スイッチング素子18bを所定時間Ton_bだけオンすると、蓄電装置22の出力端子間は短絡されるが、平滑リアクトル21は、その電流増加率を一定値内に抑えると同時に、Ton_bの期間に通流した電流と蓄電装置22の端子電圧との積を時間積分した電力エネルギを蓄える。その後、スイッチング素子18bを所定時間Toff_bだけオフすると、直流電力部側に平滑リアクトル21に蓄えられた電力エネルギは、スイッチング素子18aのダイオード部を介して、集電装置3及び接地点101とインバータ装置14の間にある直流電力部側に放出される。このとき、直流電力側で得られる電圧値V_dcは、蓄電装置22の端子電圧V_btrを基準として、スイッチング素子18bをオンする時間Ton_bとオフする時間Toff_bとの比率から次式で決定する。
[数1]
V_dc=V_btr×((Ton_b+Toff_b)/Toff_b)
【0036】
次に、スイッチング素子18aを周期的にオン/オフすることにより、蓄電装置22に電力を充電する制御について説明する。

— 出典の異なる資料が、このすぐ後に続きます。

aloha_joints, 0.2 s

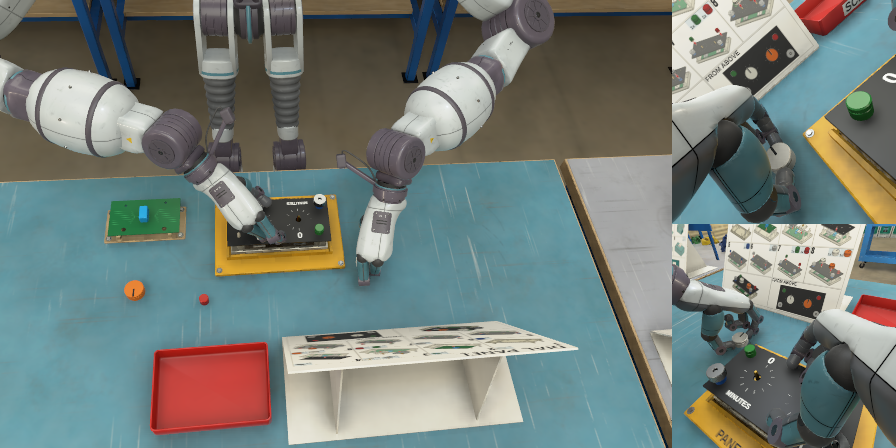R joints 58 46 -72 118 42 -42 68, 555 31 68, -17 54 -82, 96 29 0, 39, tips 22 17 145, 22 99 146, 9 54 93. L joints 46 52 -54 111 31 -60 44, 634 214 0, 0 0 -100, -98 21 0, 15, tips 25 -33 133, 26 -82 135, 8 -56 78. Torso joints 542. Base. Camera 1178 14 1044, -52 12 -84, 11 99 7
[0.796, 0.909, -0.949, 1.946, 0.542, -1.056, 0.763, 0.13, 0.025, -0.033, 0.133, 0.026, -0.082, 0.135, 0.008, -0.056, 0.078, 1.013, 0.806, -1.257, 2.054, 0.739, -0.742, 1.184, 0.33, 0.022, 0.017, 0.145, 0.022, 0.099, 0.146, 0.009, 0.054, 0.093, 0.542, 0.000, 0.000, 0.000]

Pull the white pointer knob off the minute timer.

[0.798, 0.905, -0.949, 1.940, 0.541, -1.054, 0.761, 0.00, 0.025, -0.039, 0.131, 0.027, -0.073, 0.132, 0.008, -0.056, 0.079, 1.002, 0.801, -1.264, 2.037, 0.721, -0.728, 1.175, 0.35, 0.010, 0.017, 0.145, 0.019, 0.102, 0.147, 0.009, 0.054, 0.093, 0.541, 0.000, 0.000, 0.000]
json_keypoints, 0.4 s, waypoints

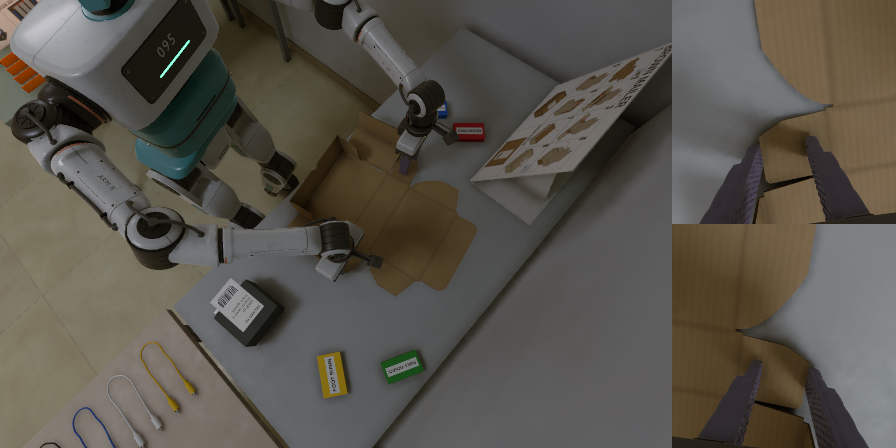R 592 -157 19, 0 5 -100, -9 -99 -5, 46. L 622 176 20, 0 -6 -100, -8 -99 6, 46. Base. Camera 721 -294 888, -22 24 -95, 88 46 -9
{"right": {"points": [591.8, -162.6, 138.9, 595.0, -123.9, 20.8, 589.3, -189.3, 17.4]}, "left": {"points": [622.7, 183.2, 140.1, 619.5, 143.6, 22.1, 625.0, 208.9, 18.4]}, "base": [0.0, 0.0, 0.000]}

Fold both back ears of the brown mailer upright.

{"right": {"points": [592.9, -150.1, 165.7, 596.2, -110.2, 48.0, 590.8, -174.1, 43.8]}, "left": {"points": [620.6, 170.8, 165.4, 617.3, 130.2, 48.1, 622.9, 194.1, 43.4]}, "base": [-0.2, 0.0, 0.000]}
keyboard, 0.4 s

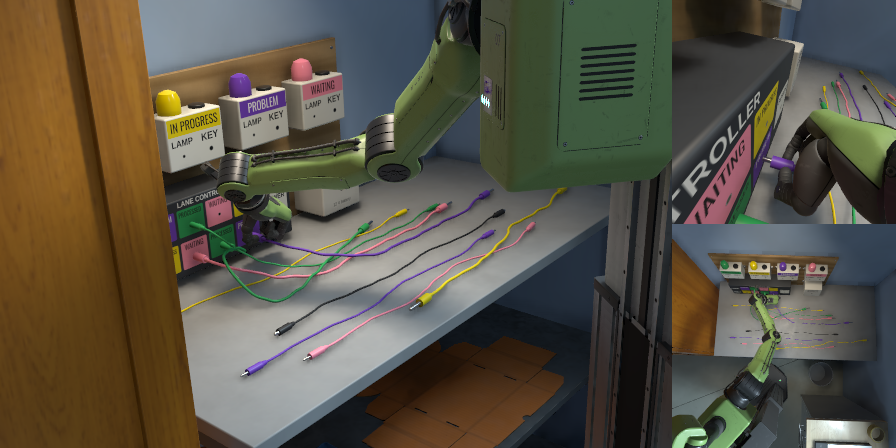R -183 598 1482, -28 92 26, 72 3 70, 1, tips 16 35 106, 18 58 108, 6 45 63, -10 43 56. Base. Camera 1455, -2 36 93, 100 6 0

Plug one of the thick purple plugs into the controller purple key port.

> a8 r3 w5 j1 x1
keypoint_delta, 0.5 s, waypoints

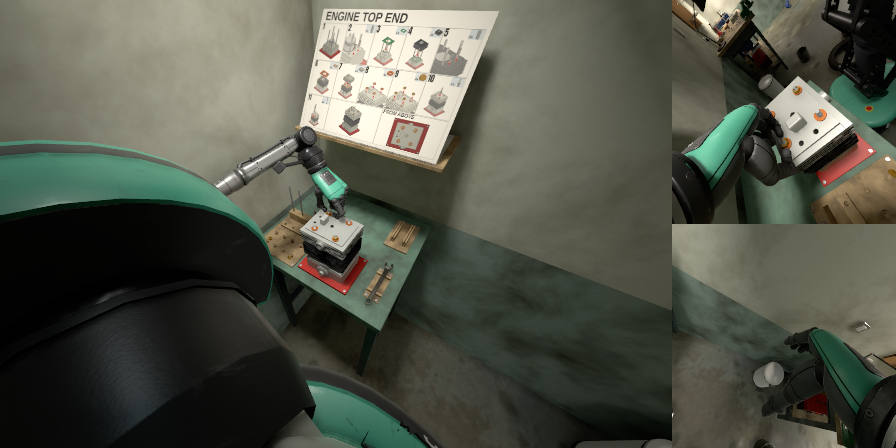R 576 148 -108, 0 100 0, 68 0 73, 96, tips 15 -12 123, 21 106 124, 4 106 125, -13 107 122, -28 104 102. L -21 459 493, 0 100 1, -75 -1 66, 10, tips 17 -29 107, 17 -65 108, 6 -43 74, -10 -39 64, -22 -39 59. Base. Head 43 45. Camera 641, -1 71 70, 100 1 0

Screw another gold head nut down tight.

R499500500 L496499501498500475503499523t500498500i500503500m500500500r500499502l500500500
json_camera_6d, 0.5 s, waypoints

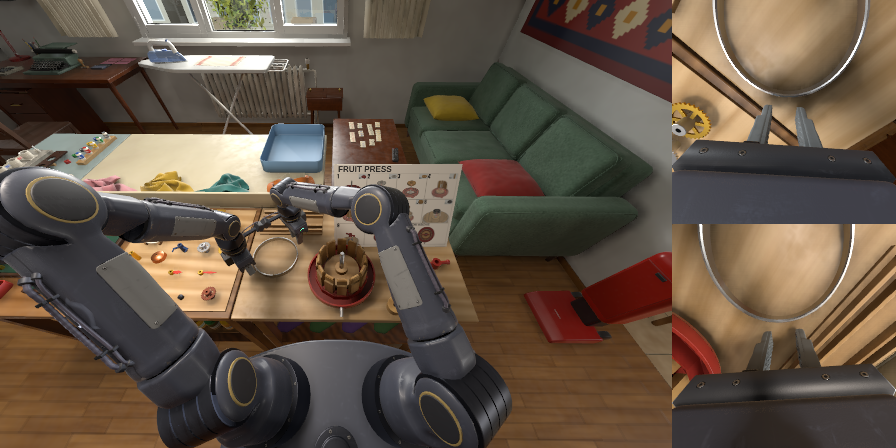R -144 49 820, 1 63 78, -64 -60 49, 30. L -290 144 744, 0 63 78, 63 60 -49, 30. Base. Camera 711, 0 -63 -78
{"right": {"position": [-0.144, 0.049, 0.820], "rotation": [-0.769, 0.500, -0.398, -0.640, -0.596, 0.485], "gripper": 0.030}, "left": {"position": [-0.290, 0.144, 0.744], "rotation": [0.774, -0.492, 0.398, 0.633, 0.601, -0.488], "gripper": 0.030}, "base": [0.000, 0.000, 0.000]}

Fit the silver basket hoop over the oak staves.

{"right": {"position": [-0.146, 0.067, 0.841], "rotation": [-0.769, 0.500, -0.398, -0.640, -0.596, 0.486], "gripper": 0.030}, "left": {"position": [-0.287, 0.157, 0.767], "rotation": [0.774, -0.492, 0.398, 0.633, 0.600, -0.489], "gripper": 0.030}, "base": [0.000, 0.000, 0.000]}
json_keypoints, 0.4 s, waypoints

スイッチング素子18aを所定時間Ton_aだけオンすると、集電装置3及び接地点101とインバータ装置14の間にある直流電力部の、接地点101に対する電位V_dcが、蓄電池22の端子間電圧(接地点101に対する電位)V_bcよりも高いとき(V_dc>V_bc)、直流電力部から蓄電装置22の向きに電流が流れる。このとき、平滑リアクトル21は、その電流増加率を一定値内に抑ると同時に、Ton_aの期間に通流した電流と蓄電装置22の端子電圧との積を時間積分した電力エネルギを蓄える。その後、スイッチング素子18aを所定時間Toff_aだけオフすると、直流電力部側に平滑リアクトル21に蓄えられた電力エネルギは、蓄電装置22の高電位側端子から、低電位側端子に抜け、スイッチング素子18bのダイオード部を経て、平滑リアクトル21に戻る一巡の回路が構成される。すなわち、スイッチング素子18aを所定時間Toff_aだけオフしている期間は、平滑リアクトル21に蓄えられた電力エネルギが、蓄電装置22に充電電流が流れ続け、平滑リアクトル21に蓄えられた電力エネルギが放出されるに従って充電電流は減衰していく。このとき、蓄電装置22で得られる端子間電圧値V_btrは、直流電力側V_dcを基準として、前述のスイッチング素子18aをオンする時間Ton_aとオフする時間Toff_aとの比率から次式で決定する。
[数2]
V_btr=V_dc×(Ton_a/(Ton_a+Toff_a))
【0037】
以上の構成により、電圧センサ16aの直流部電圧検出値V_dcの時間変化率dV_dc/dtを制御装置10で演算し、dV_dc/dtが所定値を超えたとき、電流センサ17dの電流検出値I_btrを、所定の充電電流指令値Ref_I_chg(図2には図示していない。図3参照)に追従するように、ゲートアンプ19a,19bの出力であるゲートパルス信号GP1,GP2を制御して、スイッチング素子18a,18bを駆動できる。
【0038】
また、インバータ装置14の回生電力P_regenと、蓄電装置22の端子間電圧V_btrより、蓄電装置22に充電可能な充電電流指令値Ref_I_dcg(図2には図示していない。図3参照)を充放電制御装置20で演算し、電流センサ17dの電流検出値I_btrを、前述の充電電流指令値Ref_I_dcgに追従するように、ゲートアンプ19a,19bの出力であるゲートパルス信号GP1,GP2を制御して、スイッチング素子18a,18bを駆動できる。
【0039】
これにより、充放電制御装置20は、地上の列車運転指令所等から指令情報送信装置10、指令情報受信装置8を経由して蓄電量増減目標値を受信し、蓄電量増減目標値が負値のときは、車両の加速時は蓄電装置22を放電し蓄電量を減少させ、ブレーキ時は回生電力を低減することで、蓄電量の増加を抑えるように制御する。また、蓄電量増減目標値が正値ときは、車両の加速時は蓄電装置22を放電させず蓄電量の減少を抑え、ブレーキ時は架線に戻せない回生電力を積極的に蓄電して、蓄電量が増加するように制御する。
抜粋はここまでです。